In our case, we want to pad before the beginning of the data with the initial data value — which is just 0 when we have tapered from 0 — and after the end of the data with the final data value. The pad method for waveforms in the sxs module does this automatically. The only parameter is the amount of time to pad on each side. Here, because the data is already pretty much centered in the time domain, we will pad it symmetrically by $6000M$ on both sides:
h_padded = h_transitioned.pad((6000.0, 6000.0))

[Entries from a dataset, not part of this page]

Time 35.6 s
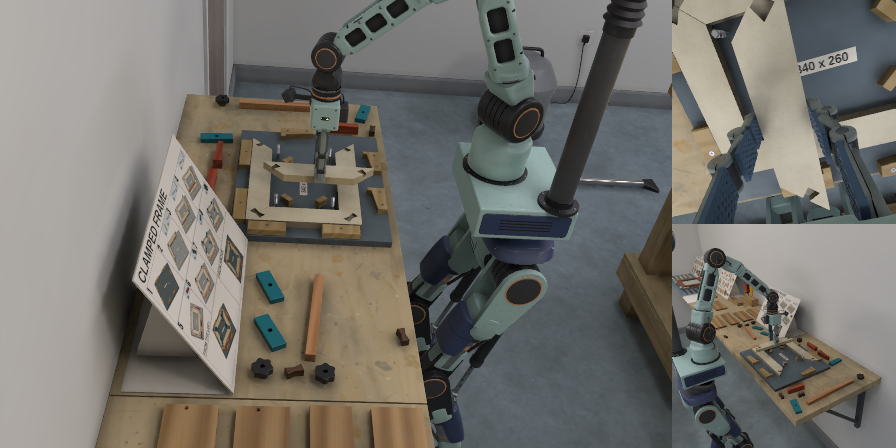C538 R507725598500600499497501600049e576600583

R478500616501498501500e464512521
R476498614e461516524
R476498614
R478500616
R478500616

plt.plot(h_transitioned.t, h_transitioned.real, lw=3, label="windowed and tapered")
plt.plot(h_padded.t, h_padded.real, ls="--", label="padded")
plt.xlabel("Time")
plt.ylabel("Strain $h_+$")
plt.legend();
Line subtraction¶
As explained in the paper, the presence of memory invalidates the assumptions of the shift theorem, which forms the basis for the matched-filtering technique that is fundamental to gravitational-wave astronomy detection efforts. To work around this, we can remove a linear trend from the data. This is done by subtracting the line connecting the first and last points of the data. This is similar to the detrend operation frequently seen in signal processing, but not quite the same. Therefore, to avoid ambiguity, we call this operation "line subtraction".
h_line_subtracted = h_padded.line_subtraction()
plt.plot(h_padded.t, h_padded.real, lw=3, label="padded")
plt.plot(h_line_subtracted.t, h_line_subtracted.real, ls="--", label="line-subtracted")
plt.xlabel("Time")
plt.ylabel("Strain $h_+$")
plt.legend();
Putting it all together¶
As mentioned above, all of these steps can be performed at once by the preprocess method of waveforms loaded by the sxs package. Though the default values are slightly different from the ones chosen above, they are generally consistent.
h_preprocessed = w.preprocess(evaluate_directions=(θ, ϕ))
plt.plot(h.t, h.real, lw=3, label="original data")
plt.plot(h_preprocessed.t, h_preprocessed.real, ls="--", label="pre-processed")
plt.xlabel("Time")
plt.ylabel("Strain $h_+$")
plt.legend();
The pre-processed signal may look pretty strange, but it has two very important features: the signal is periodic, and the signal is smooth. As explained in the paper, this results in frequency-domain data that more accurately reflects the true physical signal. But these features would not be present with standard signal-processing techniques.